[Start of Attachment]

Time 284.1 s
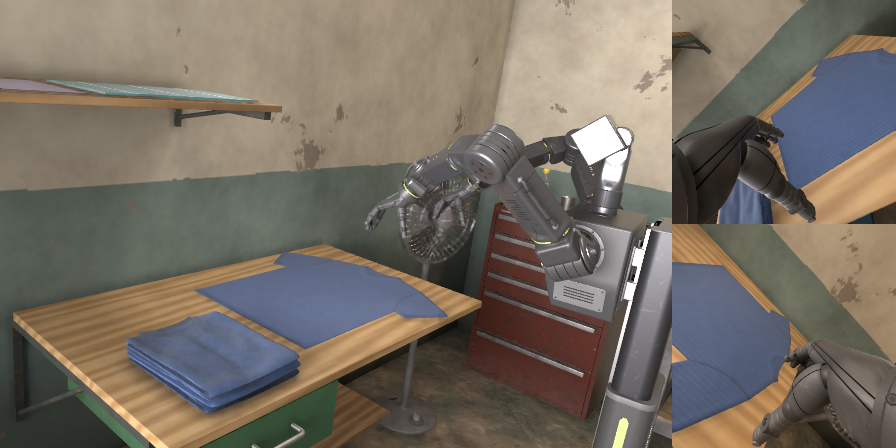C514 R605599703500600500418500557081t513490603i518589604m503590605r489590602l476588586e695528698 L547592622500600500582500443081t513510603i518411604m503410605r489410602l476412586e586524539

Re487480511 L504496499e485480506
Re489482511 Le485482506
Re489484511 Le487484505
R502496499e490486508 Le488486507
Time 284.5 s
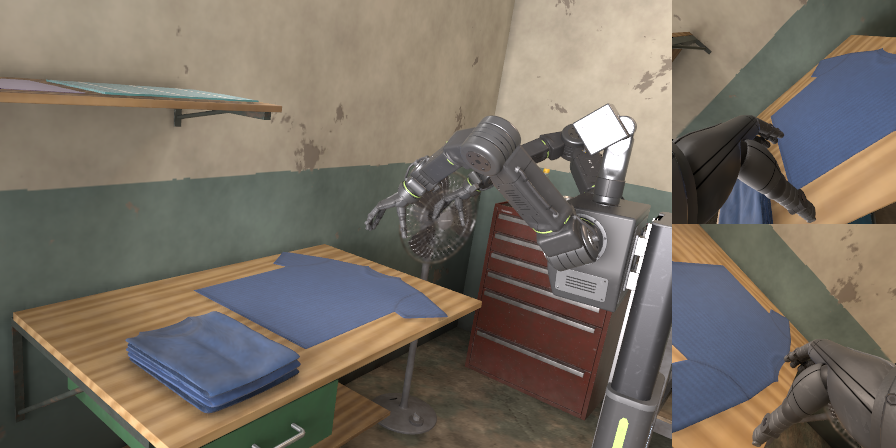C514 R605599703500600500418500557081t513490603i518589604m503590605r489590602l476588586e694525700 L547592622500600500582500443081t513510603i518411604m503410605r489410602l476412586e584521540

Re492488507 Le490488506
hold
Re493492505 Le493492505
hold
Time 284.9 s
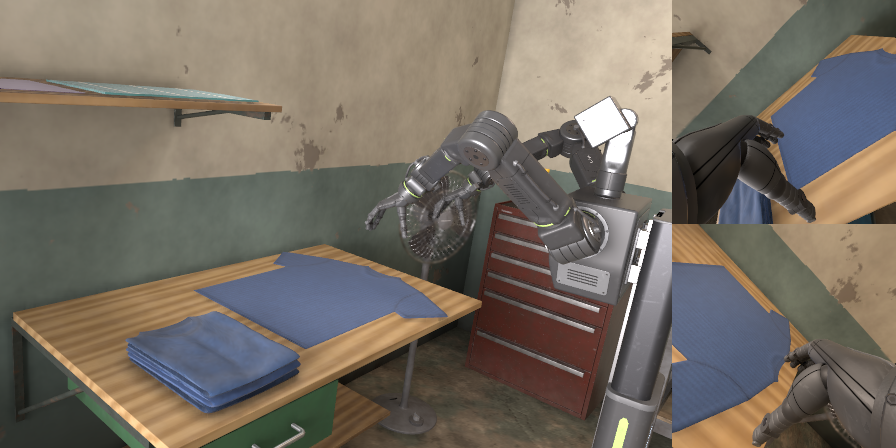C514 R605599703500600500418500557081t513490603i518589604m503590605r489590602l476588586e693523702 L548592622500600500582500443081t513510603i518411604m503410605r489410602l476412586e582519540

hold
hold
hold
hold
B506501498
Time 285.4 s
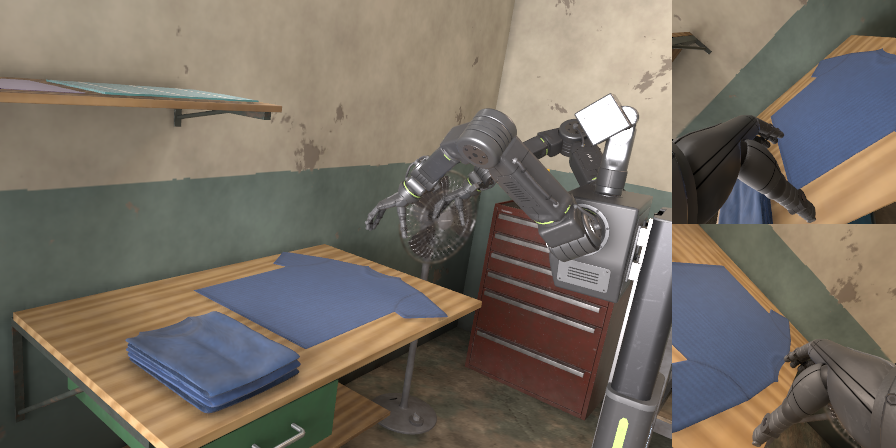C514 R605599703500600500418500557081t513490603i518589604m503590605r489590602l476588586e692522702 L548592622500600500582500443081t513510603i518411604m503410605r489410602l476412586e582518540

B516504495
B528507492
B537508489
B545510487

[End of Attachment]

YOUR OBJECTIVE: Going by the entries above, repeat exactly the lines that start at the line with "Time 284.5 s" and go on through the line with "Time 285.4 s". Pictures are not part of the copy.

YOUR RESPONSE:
Time 284.5 s
C514 R605599703500600500418500557081t513490603i518589604m503590605r489590602l476588586e694525700 L547592622500600500582500443081t513510603i518411604m503410605r489410602l476412586e584521540

Re492488507 Le490488506
hold
Re493492505 Le493492505
hold
Time 284.9 s
C514 R605599703500600500418500557081t513490603i518589604m503590605r489590602l476588586e693523702 L548592622500600500582500443081t513510603i518411604m503410605r489410602l476412586e582519540

hold
hold
hold
hold
B506501498
Time 285.4 s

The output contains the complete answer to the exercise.